Get Sitemap

Last updated: February 3, 2026

The Get Sitemap node builds a comprehensive sitemap for any publicly accessible website. It returns a structured list of all discoverable URLs, giving you a complete view of a site’s content footprint.

This is useful for research, content audits, competitive analysis, content planning, and feeding large sets of URLs into downstream Agent steps.

Behind the scenes, this node uses Firecrawl’s sitemap and site-mapping capabilities to crawl a domain and return a clean, deduplicated list of URLs—but the process is fully abstracted for you inside Profound.

Frame 2147259079 (3).png

See this document for additional instructions on adding this node to an Agent, and this document for a full list of available nodes.


When to use this node

Use Get Sitemap when you want to:

  • Audit all URLs on your own site or a competitor’s

  • Identify content gaps or opportunities for AEO

  • Build Agents that automatically analyze or summarize entire sites

  • Retrieve source URLs for bulk scraping, bulk insights, or large-scale content research

  • Feed multiple URLs into LLM steps for comparison, clustering, or extraction

  • Conduct technical/SEO reviews or map site hierarchy

This is a foundational node for building AEO-aware research pipelines.


Node configuration

Website URL (required)

Enter the base URL of the website you want to map.

Examples:

  • https://example.com

  • https://www.competitor-site.com

  • https://docs.example.com

The node will crawl the domain starting from this URL and attempt to discover all reachable pages.

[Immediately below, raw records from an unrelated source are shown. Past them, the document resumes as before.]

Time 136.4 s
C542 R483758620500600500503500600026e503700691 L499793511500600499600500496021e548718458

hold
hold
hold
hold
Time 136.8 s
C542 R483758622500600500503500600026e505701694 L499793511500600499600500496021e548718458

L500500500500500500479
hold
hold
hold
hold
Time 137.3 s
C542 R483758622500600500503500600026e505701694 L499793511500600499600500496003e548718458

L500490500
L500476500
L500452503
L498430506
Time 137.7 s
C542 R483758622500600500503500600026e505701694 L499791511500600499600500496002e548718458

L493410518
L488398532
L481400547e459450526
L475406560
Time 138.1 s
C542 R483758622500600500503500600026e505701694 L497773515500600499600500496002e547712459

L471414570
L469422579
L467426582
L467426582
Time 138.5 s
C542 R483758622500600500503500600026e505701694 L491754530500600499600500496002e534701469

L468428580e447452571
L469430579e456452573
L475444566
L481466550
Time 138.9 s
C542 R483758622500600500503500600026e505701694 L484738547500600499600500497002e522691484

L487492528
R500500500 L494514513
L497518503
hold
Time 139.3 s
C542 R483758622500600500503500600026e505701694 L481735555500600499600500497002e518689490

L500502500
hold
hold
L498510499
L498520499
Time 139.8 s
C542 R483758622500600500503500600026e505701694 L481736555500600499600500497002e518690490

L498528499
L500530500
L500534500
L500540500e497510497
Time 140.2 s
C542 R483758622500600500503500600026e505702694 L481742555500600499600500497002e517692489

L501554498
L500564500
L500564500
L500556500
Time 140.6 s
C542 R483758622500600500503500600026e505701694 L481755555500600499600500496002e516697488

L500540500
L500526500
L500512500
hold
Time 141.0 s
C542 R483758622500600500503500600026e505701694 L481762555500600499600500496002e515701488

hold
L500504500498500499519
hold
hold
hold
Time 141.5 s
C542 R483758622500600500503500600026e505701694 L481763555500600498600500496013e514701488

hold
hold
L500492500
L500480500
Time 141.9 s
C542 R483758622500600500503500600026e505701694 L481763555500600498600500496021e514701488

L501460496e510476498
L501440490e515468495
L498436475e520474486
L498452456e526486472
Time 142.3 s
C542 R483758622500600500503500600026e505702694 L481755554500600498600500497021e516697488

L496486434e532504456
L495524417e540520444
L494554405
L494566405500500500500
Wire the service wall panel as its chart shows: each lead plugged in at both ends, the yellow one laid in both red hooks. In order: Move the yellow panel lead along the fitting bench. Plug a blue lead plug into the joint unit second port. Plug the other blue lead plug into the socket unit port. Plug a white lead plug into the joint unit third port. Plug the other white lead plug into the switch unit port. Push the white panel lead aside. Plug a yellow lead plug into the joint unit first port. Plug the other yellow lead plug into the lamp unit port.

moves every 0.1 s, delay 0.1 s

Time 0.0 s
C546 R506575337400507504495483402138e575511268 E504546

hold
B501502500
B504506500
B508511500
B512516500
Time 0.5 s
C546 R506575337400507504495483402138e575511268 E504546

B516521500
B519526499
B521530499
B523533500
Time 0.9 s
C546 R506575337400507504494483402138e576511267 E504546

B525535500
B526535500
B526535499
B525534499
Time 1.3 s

You can type the URL directly or use / to insert variables from earlier Agent steps.


Output Label (required)

Provide a name for the node's result, such as:

  • sitemap

  • site_urls

  • mapped_pages

This label will reference the sitemap output in later steps.


Advanced settings

Expand Advanced settings to configure crawl depth and filtering.

Maximum Results

Limits the number of URLs returned.
Default: 100

Set this higher or lower depending on your use case:

  • 100–500 for competitive research

  • 500–2,000 for large content audits

  • 10–50 for quick sampling or lightweight Agents

Search Query (optional)

Allows you to filter the sitemap results by keyword.

Examples:

  • blog

  • pricing

  • case-study

  • ai

This is helpful when you only want URLs matching a specific topic or section of the site.


Output

The node returns a structured list of URLs in a clean, machine-readable format.
Each entry typically includes:

  • The page URL

  • Basic metadata discovered during crawling

  • Normalized and deduplicated links

This output can be consumed directly by:

  • Web Page Scrape

  • Perplexity Search

  • Prompt LLM

  • Answer Engine Insights Agents

  • Custom analysis or extraction steps


Example usage

1. Build a full competitor content audit

  1. Add Get Sitemap with https://competitor.com

  2. Feed output into Web Page Scrape using a loop or batched Agent

  3. Analyze patterns using Prompt LLM (e.g., topics, structure, gaps)

  4. Generate a research report or summary


2. Identify content gaps for AEO

  1. Use Get Sitemap to list all pages on your site

  2. Use Answer Engine Insights to see which pages are cited

  3. Use Prompt LLM to identify pages not appearing in answer engines

  4. Generate recommendations or content improvements


3. Large-scale content generation

  1. Retrieve a site’s URLs

  2. Filter using the Search Query field (e.g., /blog)

  3. Feed selected URLs into a Create Content Brief or Generate Article chain

  4. Produce updated or derivative content at scale


Best practices

  • Start with a reasonable limit (e.g., 200 URLs) before scaling up, especially for large sites.

  • Use Search Query to narrow results when you only need a subset of the content.

  • Combine with Prompt LLM to cluster or categorize URLs.

  • For large enterprise websites, run multiple Get Sitemap nodes with different starting URLs (e.g., /blog, /products, /docs).

  • Use descriptive output labels when chaining multiple sitemap operations.